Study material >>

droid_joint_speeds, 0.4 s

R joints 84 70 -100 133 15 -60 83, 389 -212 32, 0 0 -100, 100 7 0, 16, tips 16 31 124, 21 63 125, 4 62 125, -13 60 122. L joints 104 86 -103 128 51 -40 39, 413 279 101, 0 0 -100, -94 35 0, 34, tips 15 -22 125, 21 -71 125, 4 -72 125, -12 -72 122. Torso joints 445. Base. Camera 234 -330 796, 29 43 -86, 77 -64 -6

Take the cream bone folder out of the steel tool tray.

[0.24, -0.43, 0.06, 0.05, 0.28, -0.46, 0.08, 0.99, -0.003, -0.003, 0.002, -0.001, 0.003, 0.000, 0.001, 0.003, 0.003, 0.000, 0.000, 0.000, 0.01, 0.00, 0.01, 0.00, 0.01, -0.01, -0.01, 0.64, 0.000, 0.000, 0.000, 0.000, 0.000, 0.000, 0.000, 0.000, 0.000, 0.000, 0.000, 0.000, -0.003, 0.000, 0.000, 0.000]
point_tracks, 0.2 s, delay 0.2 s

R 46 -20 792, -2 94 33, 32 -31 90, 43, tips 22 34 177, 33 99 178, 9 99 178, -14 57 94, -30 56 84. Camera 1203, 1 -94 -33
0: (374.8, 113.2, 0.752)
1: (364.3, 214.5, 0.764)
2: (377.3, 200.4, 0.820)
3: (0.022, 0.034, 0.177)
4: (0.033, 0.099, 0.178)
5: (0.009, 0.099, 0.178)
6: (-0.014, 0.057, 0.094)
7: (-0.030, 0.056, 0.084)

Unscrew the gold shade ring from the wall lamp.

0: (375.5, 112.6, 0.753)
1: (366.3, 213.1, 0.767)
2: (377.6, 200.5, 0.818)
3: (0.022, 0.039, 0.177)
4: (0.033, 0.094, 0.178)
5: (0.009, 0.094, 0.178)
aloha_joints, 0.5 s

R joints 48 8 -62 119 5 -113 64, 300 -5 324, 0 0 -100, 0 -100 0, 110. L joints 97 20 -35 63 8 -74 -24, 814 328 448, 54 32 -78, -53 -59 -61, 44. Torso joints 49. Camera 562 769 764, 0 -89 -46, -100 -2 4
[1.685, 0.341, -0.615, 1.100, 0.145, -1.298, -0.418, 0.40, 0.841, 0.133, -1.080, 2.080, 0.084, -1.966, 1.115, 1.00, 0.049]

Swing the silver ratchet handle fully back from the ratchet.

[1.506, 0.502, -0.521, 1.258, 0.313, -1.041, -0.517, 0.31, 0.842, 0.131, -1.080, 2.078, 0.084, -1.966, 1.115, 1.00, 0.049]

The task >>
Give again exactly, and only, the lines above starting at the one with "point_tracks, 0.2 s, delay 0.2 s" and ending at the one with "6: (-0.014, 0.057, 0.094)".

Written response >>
point_tracks, 0.2 s, delay 0.2 s

R 46 -20 792, -2 94 33, 32 -31 90, 43, tips 22 34 177, 33 99 178, 9 99 178, -14 57 94, -30 56 84. Camera 1203, 1 -94 -33
0: (374.8, 113.2, 0.752)
1: (364.3, 214.5, 0.764)
2: (377.3, 200.4, 0.820)
3: (0.022, 0.034, 0.177)
4: (0.033, 0.099, 0.178)
5: (0.009, 0.099, 0.178)
6: (-0.014, 0.057, 0.094)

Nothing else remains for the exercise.